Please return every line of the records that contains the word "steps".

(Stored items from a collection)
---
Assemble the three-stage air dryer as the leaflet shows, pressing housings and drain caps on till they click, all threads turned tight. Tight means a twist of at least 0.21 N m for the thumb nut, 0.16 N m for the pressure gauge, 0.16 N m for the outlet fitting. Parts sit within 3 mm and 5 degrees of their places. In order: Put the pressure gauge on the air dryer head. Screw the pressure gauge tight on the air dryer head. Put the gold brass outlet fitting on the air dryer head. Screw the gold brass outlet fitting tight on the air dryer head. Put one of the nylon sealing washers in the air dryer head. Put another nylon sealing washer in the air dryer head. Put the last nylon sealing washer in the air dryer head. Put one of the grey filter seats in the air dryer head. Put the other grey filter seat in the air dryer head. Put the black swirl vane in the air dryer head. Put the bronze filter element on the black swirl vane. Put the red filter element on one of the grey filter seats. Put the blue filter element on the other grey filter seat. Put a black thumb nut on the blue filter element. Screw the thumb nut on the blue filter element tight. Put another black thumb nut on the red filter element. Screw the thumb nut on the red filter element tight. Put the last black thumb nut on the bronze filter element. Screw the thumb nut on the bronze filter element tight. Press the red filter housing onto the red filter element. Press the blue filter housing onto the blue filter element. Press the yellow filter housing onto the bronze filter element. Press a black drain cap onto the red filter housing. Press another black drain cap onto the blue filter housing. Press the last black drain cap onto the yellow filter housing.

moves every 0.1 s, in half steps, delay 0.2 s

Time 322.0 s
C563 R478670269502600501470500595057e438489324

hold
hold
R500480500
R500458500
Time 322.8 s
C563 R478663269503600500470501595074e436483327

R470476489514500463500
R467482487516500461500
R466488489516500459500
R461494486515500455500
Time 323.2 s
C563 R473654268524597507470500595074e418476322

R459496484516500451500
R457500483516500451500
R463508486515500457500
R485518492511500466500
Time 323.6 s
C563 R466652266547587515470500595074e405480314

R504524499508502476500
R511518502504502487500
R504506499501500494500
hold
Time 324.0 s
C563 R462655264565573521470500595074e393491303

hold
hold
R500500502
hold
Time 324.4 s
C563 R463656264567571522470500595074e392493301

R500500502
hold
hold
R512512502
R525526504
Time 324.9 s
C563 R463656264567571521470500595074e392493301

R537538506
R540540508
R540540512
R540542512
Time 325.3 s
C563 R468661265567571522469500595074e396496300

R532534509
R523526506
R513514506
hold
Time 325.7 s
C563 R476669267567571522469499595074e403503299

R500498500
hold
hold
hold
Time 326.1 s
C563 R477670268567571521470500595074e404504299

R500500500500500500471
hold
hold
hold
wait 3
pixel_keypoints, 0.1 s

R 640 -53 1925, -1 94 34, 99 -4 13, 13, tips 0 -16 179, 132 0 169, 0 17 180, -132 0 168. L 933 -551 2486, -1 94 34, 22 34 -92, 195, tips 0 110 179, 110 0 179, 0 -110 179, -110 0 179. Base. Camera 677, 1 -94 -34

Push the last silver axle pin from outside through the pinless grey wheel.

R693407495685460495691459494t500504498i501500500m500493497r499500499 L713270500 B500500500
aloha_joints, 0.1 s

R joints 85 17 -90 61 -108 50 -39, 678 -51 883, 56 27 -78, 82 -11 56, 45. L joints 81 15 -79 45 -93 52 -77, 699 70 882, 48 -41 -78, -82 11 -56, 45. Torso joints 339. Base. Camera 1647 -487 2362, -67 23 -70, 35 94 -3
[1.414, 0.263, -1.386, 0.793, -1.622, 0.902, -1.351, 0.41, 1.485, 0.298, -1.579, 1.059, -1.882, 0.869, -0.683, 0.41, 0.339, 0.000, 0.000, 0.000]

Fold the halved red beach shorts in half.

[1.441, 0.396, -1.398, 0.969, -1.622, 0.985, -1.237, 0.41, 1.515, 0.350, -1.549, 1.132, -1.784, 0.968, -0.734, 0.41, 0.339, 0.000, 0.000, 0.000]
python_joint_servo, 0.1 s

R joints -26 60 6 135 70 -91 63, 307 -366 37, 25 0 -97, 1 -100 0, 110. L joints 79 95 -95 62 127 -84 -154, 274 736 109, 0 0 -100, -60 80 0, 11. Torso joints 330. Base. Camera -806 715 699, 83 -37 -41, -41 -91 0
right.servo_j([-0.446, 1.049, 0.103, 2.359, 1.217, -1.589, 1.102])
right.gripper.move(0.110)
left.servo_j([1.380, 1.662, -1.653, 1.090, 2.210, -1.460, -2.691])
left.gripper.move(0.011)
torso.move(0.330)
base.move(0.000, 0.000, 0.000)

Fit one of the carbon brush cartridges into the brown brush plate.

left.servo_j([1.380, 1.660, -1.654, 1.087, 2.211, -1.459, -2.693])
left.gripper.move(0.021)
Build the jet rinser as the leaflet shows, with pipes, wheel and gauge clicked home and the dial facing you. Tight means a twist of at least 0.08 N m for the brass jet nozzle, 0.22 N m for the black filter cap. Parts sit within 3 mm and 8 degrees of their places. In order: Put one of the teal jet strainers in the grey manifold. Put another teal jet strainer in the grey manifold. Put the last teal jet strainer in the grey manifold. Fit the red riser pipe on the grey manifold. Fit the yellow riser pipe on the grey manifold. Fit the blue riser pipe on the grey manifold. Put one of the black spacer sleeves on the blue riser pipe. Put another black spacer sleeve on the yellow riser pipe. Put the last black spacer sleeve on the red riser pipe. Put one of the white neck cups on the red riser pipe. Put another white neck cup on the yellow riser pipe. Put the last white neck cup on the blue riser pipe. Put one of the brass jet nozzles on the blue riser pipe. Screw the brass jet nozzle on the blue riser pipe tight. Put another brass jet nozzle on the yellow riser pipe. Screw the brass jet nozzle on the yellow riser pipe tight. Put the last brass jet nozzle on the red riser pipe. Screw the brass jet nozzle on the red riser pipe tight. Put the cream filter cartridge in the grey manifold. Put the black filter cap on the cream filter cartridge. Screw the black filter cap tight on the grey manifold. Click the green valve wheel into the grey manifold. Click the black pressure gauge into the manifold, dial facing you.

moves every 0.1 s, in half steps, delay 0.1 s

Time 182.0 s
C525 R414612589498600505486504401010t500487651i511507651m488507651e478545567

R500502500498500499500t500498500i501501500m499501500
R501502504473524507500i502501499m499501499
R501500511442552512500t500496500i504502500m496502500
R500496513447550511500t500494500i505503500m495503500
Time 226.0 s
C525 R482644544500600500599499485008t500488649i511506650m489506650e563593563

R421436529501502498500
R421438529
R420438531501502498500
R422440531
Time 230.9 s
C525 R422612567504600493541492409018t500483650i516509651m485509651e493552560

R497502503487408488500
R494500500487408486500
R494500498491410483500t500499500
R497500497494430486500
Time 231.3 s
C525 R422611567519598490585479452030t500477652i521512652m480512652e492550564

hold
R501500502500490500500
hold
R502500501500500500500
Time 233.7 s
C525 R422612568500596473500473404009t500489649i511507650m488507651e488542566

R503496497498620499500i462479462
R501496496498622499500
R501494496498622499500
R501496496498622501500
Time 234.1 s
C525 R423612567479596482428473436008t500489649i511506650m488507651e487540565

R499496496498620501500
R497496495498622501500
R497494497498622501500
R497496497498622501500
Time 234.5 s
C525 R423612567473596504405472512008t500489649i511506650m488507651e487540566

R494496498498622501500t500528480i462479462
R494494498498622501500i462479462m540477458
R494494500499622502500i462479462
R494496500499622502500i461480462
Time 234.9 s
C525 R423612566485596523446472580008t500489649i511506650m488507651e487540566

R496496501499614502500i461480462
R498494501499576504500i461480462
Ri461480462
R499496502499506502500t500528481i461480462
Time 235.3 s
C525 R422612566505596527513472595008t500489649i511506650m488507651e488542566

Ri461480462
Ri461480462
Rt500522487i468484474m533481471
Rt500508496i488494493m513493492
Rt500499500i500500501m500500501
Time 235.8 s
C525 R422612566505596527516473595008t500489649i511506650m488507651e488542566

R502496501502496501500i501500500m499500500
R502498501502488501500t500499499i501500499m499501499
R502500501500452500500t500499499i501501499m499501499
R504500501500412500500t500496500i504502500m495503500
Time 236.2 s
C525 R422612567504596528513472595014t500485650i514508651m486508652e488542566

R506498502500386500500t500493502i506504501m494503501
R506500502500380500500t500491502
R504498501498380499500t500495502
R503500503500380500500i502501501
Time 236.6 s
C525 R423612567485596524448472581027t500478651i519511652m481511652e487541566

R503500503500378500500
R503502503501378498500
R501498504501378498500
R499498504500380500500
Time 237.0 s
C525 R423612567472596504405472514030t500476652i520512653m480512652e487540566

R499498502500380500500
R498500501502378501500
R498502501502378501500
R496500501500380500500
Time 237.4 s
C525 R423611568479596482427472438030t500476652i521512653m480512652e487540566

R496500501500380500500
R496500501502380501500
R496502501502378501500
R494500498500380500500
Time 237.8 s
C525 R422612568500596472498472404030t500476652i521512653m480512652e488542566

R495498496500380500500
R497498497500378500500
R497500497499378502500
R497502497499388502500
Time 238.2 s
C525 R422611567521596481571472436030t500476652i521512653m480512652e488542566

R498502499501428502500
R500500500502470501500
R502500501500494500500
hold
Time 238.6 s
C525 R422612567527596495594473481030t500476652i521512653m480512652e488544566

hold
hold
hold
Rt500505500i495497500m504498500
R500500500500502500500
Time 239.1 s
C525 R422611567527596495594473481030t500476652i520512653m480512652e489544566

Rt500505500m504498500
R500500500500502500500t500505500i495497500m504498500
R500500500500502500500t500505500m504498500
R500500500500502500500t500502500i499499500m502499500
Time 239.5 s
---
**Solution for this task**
moves every 0.1 s, in half steps, delay 0.2 s
moves every 0.1 s, in half steps, delay 0.1 s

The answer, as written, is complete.